Read 2 A Season of Knives: A Sir Robert Carey Mystery Online
Authors: P. F. Chisholm
Tags: #Mystery, #rt, #Mystery & Detective, #amberlyth, #Thriller & Suspense, #Historical, #Literature & Fiction
Carey bowed. ‘I am at your lordship’s command,’ he answered. ‘Tell my lady sister I’ll be delighted to come. Would you mind if I made some more enquiries into Atkinson’s death?’
‘Yes, I would,’ said Scrope instantly. ‘Firstly, I’m quite satisfied that Mrs Atkinson did it as she told us she did. And secondly, there are the letters to write concerning the muster, and the Coroner’s jury to empanel, and I simply cannot ask Richard Bell to do all of it so you’ll have to.’
Carey’s face darkened again, though more with depression than with anger. It didn’t take a genius to guess that he hated paperwork, even if he hadn’t had some notion about poking around looking for yet another suspect for Atkinson’s murderer.
‘Yes, my lord,’ Carey said meekly enough. ‘I must take Thunder out for a run but then I’ll deal with it.’

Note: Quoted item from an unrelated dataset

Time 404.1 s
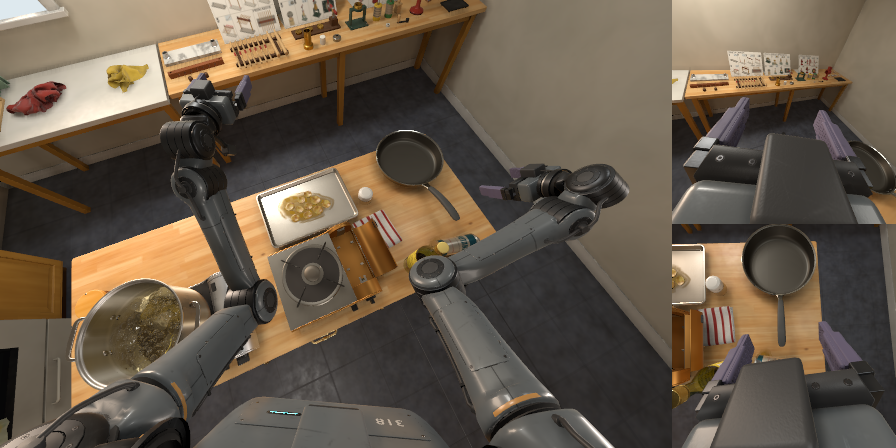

‘Of course, of course, my dear fellow,’ said Scrope, hugely relieved that he had escaped the whole interview without either blades or blood being drawn. ‘I’ll see you later then.’
***
Despite the sunlight, as soon as he had returned Thunder to the stables and told the head groom to fetch in the farrier for a new set of shoes, Carey conscientiously went to his office to work on the letters organising lodgings for the gentlemen coming in for the muster and the inquest. The simple act of riding Thunder had done a lot to relax him. Unfortunately, as soon as he re-entered the Queen Mary Tower his whole towering thundercloud of worries closed in on him again. Richard Bell was there waiting for him, with a list of people to write to and a couple of form letters to give him the style. It had not occurred to him, when he persuaded the Queen to let him come north, that he would spend so much of his time acting like one of her own blasted secretaries, but he darkly supposed she knew perfectly well and had found it funny. He was a third of the way through the letters when there was a knock on the door to the stairs.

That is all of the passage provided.